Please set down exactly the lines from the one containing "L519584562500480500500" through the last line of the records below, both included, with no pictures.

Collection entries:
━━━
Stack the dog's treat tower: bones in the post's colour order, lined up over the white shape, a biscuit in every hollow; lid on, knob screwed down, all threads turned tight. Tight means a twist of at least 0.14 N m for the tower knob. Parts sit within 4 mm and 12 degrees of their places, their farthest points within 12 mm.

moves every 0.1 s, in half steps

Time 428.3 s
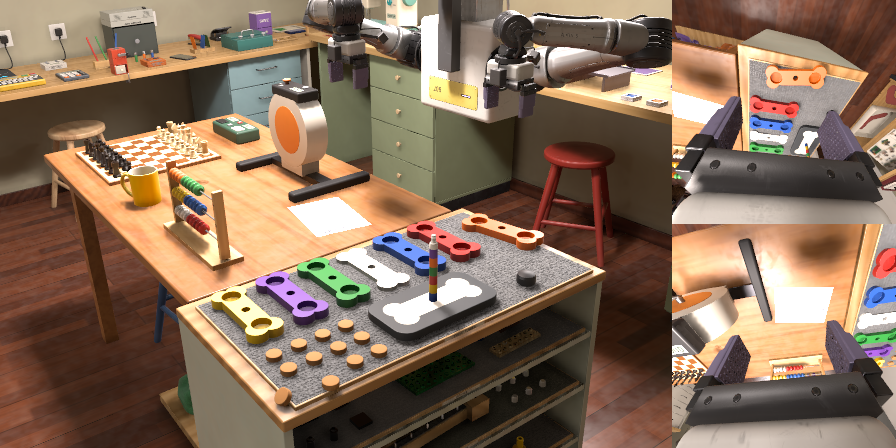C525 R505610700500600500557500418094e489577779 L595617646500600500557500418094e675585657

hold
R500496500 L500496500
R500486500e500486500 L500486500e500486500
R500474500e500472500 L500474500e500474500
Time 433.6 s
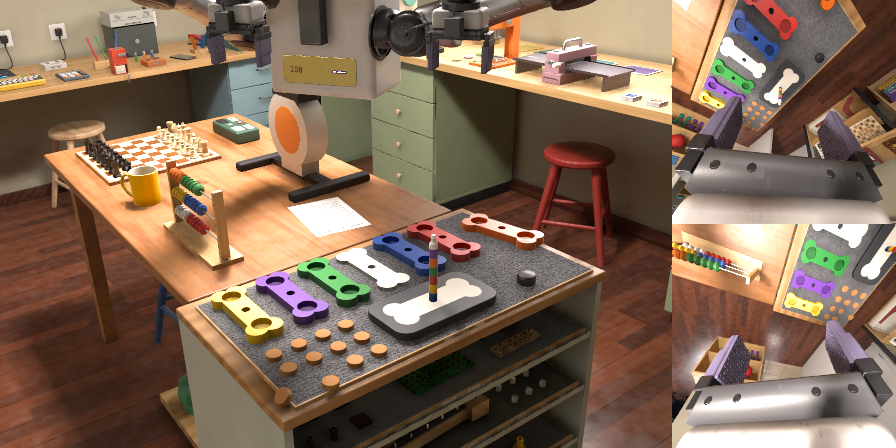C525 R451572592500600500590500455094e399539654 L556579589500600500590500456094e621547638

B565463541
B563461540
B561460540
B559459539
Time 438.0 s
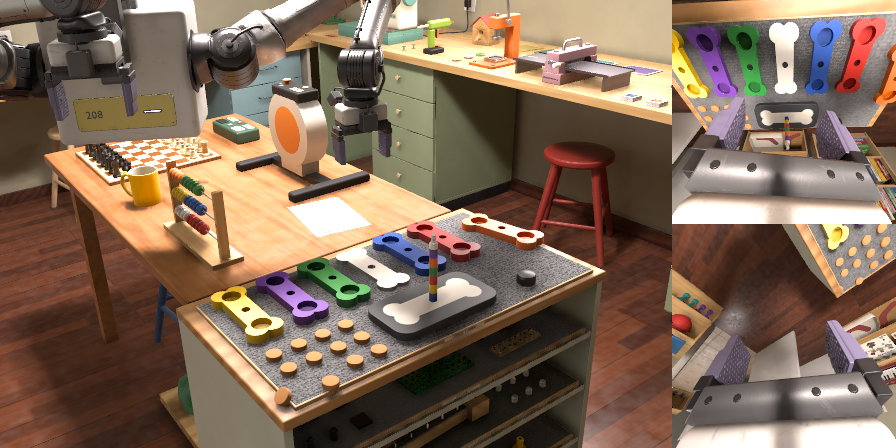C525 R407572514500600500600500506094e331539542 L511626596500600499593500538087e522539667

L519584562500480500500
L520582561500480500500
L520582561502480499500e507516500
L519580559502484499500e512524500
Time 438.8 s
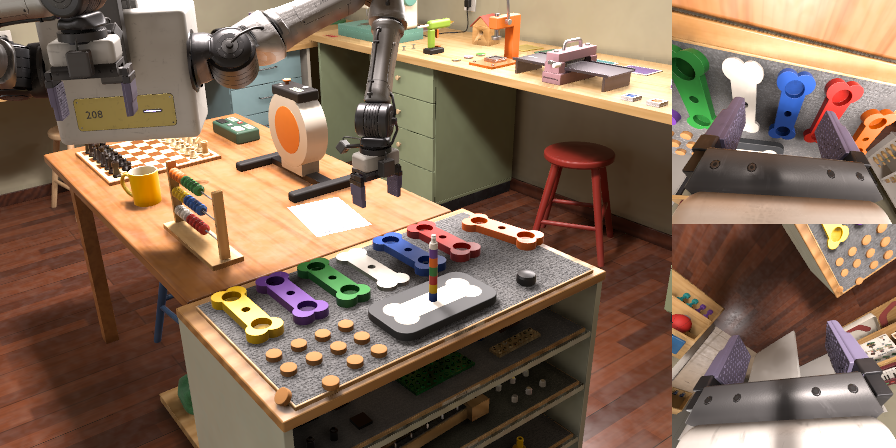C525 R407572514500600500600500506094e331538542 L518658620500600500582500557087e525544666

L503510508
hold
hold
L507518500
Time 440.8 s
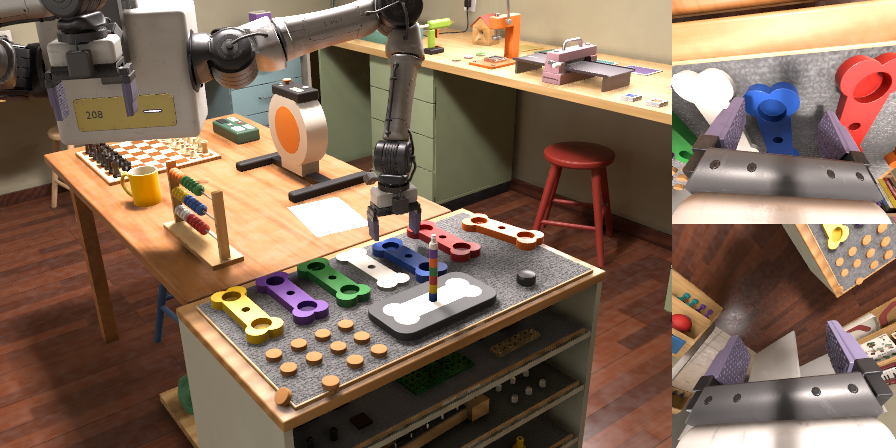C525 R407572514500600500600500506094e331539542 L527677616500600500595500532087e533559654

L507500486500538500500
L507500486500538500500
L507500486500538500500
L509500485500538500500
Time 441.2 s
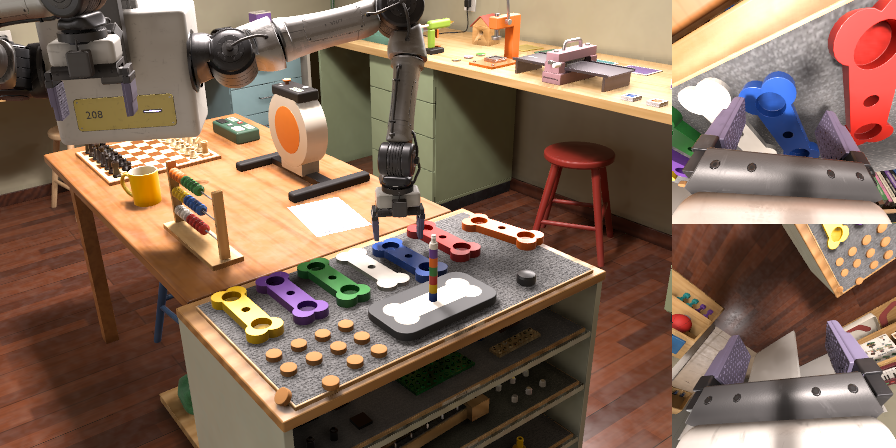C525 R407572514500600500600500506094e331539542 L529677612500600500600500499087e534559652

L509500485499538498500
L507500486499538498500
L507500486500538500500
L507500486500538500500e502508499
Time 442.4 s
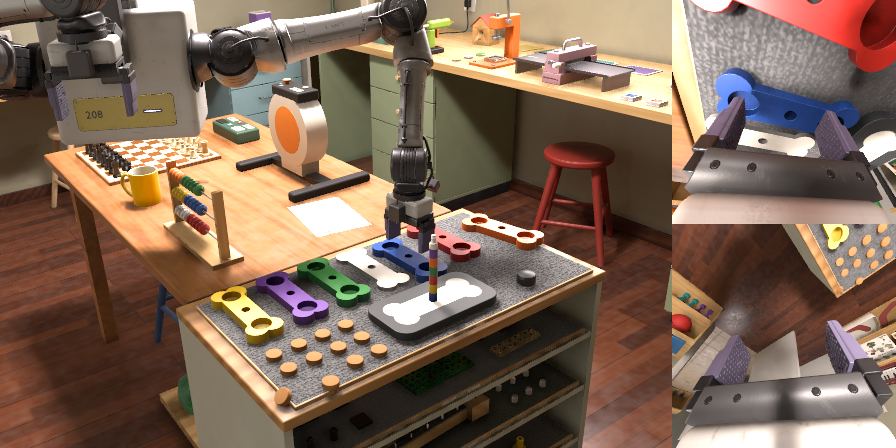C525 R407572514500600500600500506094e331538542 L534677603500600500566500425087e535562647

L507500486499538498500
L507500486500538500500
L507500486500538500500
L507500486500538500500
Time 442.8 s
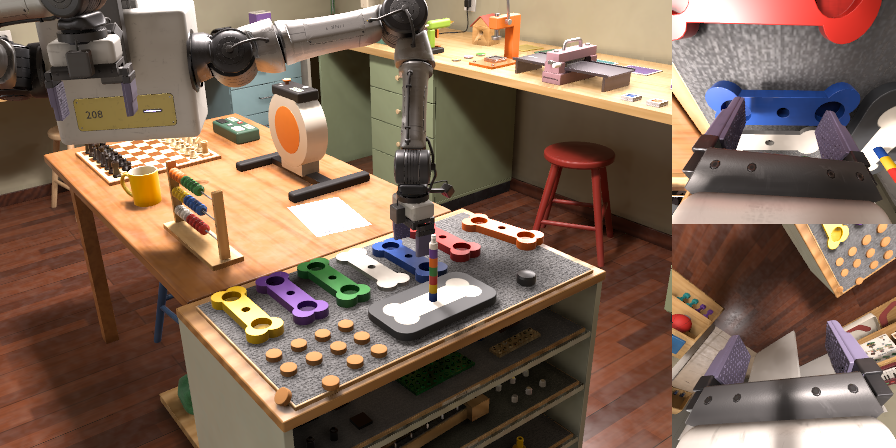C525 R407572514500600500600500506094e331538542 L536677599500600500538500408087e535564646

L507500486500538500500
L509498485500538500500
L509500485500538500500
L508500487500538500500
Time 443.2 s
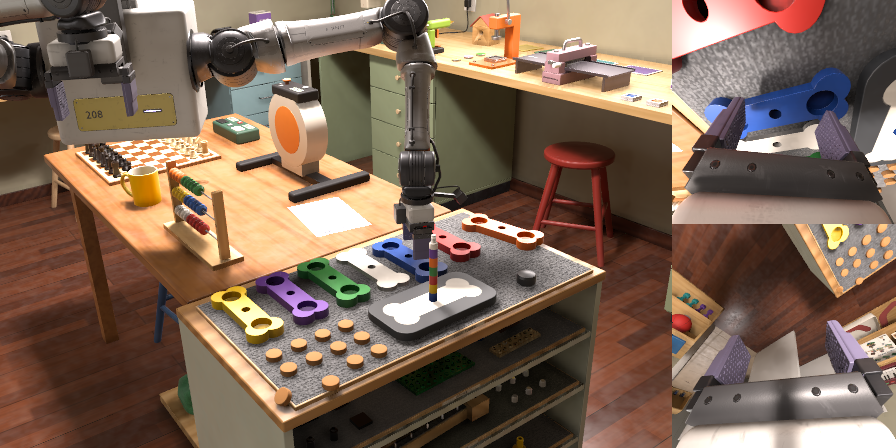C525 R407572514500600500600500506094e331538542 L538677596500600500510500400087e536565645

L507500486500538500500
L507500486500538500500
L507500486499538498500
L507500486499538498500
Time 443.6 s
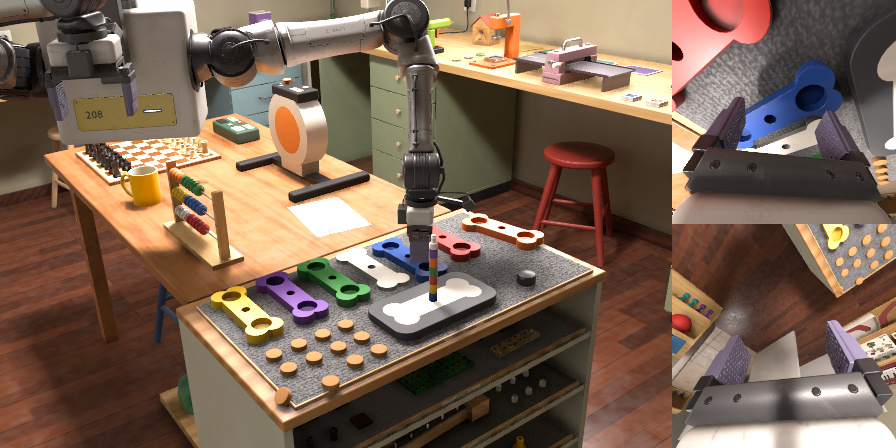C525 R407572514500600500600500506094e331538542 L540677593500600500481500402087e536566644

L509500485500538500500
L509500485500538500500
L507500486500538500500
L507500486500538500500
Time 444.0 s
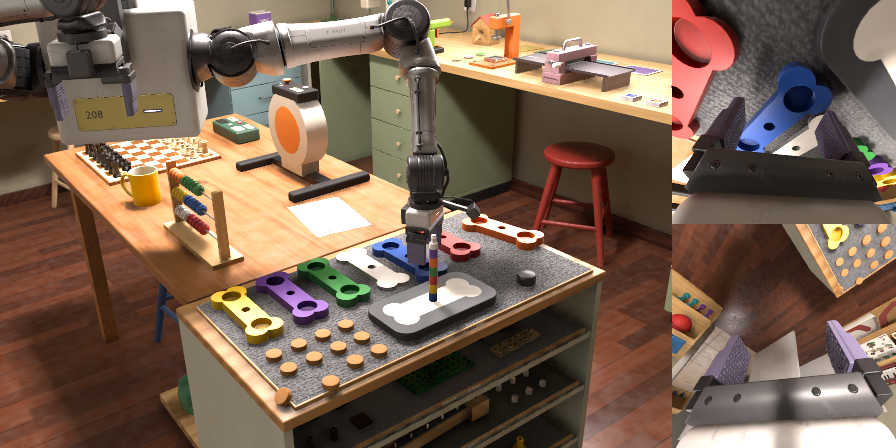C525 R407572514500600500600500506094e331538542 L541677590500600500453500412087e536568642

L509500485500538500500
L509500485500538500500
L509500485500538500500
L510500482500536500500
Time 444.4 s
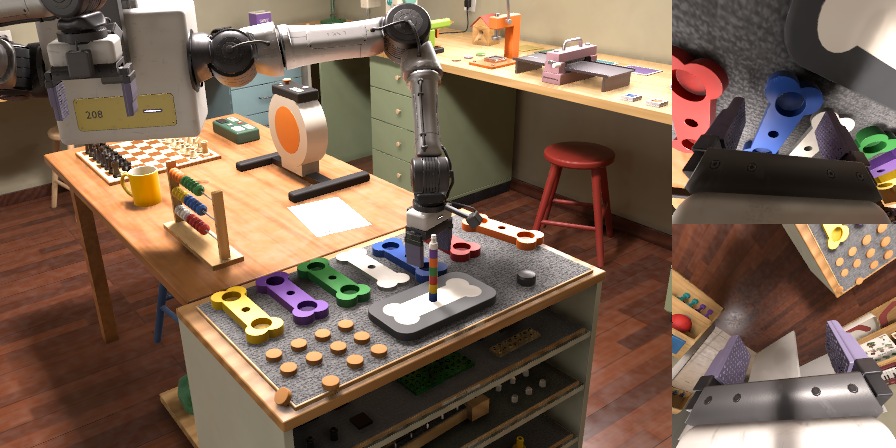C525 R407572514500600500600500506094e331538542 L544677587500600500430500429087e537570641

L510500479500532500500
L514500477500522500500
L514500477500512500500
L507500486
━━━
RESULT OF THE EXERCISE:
L519584562500480500500
L520582561500480500500
L520582561502480499500e507516500
L519580559502484499500e512524500
Time 438.8 s
C525 R407572514500600500600500506094e331538542 L518658620500600500582500557087e525544666

L503510508
hold
hold
L507518500
Time 440.8 s
C525 R407572514500600500600500506094e331539542 L527677616500600500595500532087e533559654

L507500486500538500500
L507500486500538500500
L507500486500538500500
L509500485500538500500
Time 441.2 s
C525 R407572514500600500600500506094e331539542 L529677612500600500600500499087e534559652

L509500485499538498500
L507500486499538498500
L507500486500538500500
L507500486500538500500e502508499
Time 442.4 s
C525 R407572514500600500600500506094e331538542 L534677603500600500566500425087e535562647

L507500486499538498500
L507500486500538500500
L507500486500538500500
L507500486500538500500
Time 442.8 s
C525 R407572514500600500600500506094e331538542 L536677599500600500538500408087e535564646

L507500486500538500500
L509498485500538500500
L509500485500538500500
L508500487500538500500
Time 443.2 s
C525 R407572514500600500600500506094e331538542 L538677596500600500510500400087e536565645

L507500486500538500500
L507500486500538500500
L507500486499538498500
L507500486499538498500
Time 443.6 s
C525 R407572514500600500600500506094e331538542 L540677593500600500481500402087e536566644

L509500485500538500500
L509500485500538500500
L507500486500538500500
L507500486500538500500
Time 444.0 s
C525 R407572514500600500600500506094e331538542 L541677590500600500453500412087e536568642

L509500485500538500500
L509500485500538500500
L509500485500538500500
L510500482500536500500
Time 444.4 s
C525 R407572514500600500600500506094e331538542 L544677587500600500430500429087e537570641

L510500479500532500500
L514500477500522500500
L514500477500512500500
L507500486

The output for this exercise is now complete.